Size of Danish women’s pensions will soon overtake men’s – report

Jens and Niels are being outperformed in higher education … and now the workplace

Women who have entered the labour market in Denmark in the last decade are on track to having larger pensions than their male counterparts by the time they retire, reports Insurance & Pension Europe (IPE).

The findings are in contrast to today’s average earnings as men make 22 percent more than women, but the tide has been turning since the 1960s. 

“Young women have overtaken men in higher education. With education also comes higher wages and greater job security,” explained IPD chief executive, Kent Damsgaard, to 

IPE’s Danish division analysed the data of employer-administered and private pension savings from the Danish Research Institute for Economic Analysis and Modelling.

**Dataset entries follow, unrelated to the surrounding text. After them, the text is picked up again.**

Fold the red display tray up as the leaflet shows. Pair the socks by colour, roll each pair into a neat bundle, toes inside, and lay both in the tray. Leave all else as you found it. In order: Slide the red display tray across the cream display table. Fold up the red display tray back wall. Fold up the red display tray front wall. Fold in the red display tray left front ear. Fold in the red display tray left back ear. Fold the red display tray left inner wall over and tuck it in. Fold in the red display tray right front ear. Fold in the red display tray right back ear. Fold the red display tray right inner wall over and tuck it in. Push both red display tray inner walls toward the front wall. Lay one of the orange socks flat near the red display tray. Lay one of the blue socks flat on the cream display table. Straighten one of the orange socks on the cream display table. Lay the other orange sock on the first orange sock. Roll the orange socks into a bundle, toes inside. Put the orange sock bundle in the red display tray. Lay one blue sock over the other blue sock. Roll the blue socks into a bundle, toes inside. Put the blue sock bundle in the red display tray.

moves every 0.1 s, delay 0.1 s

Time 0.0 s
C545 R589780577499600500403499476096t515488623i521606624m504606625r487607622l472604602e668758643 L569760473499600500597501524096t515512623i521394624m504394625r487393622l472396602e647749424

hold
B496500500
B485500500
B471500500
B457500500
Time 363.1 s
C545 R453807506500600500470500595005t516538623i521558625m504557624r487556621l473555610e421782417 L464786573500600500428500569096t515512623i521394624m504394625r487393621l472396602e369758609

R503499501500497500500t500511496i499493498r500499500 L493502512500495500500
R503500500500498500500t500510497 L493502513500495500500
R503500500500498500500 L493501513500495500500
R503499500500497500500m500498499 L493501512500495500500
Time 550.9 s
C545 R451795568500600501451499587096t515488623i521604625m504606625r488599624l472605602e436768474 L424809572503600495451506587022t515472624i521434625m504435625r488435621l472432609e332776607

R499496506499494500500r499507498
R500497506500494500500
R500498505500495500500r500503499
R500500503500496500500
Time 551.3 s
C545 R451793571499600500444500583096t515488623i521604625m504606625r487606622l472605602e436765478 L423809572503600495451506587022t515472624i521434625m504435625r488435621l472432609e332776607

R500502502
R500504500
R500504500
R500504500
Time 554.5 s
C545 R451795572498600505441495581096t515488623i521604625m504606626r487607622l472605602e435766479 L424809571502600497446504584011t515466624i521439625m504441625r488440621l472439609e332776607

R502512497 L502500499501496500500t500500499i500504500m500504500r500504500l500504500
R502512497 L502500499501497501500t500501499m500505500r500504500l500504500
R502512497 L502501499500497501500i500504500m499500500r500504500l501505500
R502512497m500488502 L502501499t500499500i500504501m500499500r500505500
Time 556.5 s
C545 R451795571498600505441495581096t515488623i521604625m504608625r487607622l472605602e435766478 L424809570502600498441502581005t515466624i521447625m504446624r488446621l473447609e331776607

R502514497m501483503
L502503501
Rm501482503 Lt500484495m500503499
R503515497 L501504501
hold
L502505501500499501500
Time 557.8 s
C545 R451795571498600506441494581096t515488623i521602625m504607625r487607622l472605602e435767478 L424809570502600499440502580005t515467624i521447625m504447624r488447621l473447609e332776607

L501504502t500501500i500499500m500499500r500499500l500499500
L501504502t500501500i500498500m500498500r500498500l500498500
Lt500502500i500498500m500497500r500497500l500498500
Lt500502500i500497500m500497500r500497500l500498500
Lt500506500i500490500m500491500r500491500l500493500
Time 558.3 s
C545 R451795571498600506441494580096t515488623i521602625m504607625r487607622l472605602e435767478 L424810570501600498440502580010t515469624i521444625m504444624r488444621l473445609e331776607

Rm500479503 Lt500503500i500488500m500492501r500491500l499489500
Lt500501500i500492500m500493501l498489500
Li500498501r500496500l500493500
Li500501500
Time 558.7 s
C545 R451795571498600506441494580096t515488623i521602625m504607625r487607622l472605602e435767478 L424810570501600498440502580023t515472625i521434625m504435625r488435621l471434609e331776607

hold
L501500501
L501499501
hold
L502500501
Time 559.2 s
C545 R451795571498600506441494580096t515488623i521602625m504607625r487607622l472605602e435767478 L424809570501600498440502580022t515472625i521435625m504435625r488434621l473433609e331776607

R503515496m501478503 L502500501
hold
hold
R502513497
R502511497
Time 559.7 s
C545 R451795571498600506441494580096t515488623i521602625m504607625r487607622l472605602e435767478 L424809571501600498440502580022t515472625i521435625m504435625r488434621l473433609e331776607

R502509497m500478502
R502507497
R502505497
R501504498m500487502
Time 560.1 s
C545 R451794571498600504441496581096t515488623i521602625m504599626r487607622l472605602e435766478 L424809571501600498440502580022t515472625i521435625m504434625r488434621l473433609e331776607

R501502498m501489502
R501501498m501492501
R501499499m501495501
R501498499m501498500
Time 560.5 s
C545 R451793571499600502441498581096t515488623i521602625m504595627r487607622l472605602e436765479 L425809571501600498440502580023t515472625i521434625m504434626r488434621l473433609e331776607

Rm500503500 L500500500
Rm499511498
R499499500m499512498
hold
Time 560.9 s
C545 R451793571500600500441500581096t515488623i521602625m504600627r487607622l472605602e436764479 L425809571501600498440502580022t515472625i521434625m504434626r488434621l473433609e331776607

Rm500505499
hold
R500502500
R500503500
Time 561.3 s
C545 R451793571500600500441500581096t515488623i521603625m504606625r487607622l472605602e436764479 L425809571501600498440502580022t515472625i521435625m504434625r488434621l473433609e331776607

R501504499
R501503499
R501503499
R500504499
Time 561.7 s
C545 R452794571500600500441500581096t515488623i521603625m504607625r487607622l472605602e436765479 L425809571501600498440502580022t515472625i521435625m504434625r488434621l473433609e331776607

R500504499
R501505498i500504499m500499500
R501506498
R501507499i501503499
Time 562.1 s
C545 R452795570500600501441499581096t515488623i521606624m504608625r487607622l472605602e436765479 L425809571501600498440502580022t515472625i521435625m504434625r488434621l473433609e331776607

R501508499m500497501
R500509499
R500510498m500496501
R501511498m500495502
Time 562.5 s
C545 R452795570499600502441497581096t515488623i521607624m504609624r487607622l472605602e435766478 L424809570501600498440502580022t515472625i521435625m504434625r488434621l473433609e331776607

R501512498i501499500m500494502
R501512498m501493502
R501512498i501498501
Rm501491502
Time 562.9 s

Different pension gaps nearby
On Monday, which was International Women’s Day, the Swedish Pensions Agency announced a less bright picture over the border. 

Across the bridge, women currently make 31 percent less than their male counterparts, though it is slowly shifting. 

In Sweden, women generally earn lower salaries than in Denmark, which results in lower pensions. 

Kristin Kirs, an analyst at the Swedish Pension Agency, explained: “If wages and time worked were equalised overnight, with ten years left to retire, they would only receive ten years of equalised pension payments.”